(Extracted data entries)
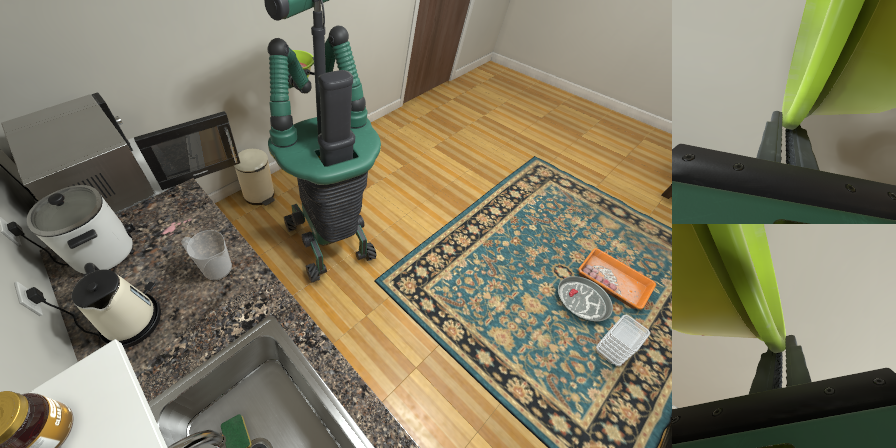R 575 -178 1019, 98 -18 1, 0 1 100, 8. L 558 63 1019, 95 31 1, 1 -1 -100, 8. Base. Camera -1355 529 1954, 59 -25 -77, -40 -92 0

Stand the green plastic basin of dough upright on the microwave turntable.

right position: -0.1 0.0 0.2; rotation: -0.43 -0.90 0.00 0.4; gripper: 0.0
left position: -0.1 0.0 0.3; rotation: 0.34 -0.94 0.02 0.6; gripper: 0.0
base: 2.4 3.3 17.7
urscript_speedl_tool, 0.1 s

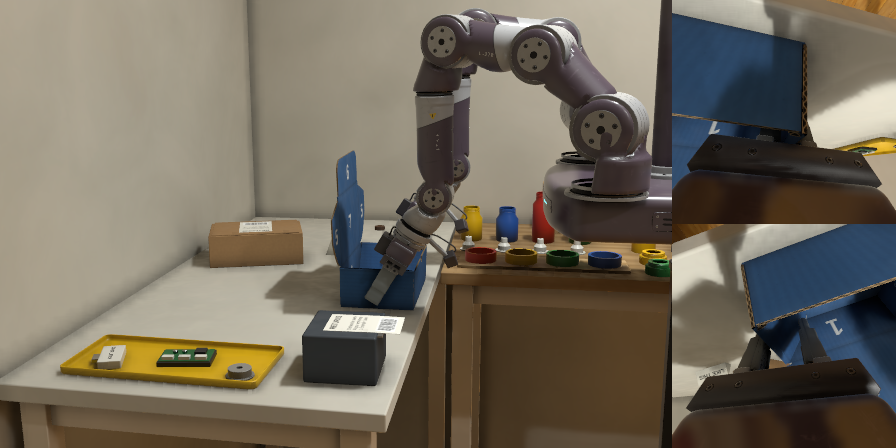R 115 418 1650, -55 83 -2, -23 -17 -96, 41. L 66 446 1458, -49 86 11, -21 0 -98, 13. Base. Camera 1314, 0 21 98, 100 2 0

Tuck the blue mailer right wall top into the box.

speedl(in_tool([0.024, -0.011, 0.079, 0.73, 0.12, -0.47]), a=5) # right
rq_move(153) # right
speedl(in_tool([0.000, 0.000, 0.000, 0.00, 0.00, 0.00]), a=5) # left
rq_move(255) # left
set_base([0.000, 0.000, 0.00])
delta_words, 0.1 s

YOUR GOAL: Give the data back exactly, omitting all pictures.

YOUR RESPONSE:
R 575 -178 1019, 98 -18 1, 0 1 100, 8. L 558 63 1019, 95 31 1, 1 -1 -100, 8. Base. Camera -1355 529 1954, 59 -25 -77, -40 -92 0

Stand the green plastic basin of dough upright on the microwave turntable.

right position: -0.1 0.0 0.2; rotation: -0.43 -0.90 0.00 0.4; gripper: 0.0
left position: -0.1 0.0 0.3; rotation: 0.34 -0.94 0.02 0.6; gripper: 0.0
base: 2.4 3.3 17.7
urscript_speedl_tool, 0.1 s

R 115 418 1650, -55 83 -2, -23 -17 -96, 41. L 66 446 1458, -49 86 11, -21 0 -98, 13. Base. Camera 1314, 0 21 98, 100 2 0

Tuck the blue mailer right wall top into the box.

speedl(in_tool([0.024, -0.011, 0.079, 0.73, 0.12, -0.47]), a=5) # right
rq_move(153) # right
speedl(in_tool([0.000, 0.000, 0.000, 0.00, 0.00, 0.00]), a=5) # left
rq_move(255) # left
set_base([0.000, 0.000, 0.00])
delta_words, 0.1 s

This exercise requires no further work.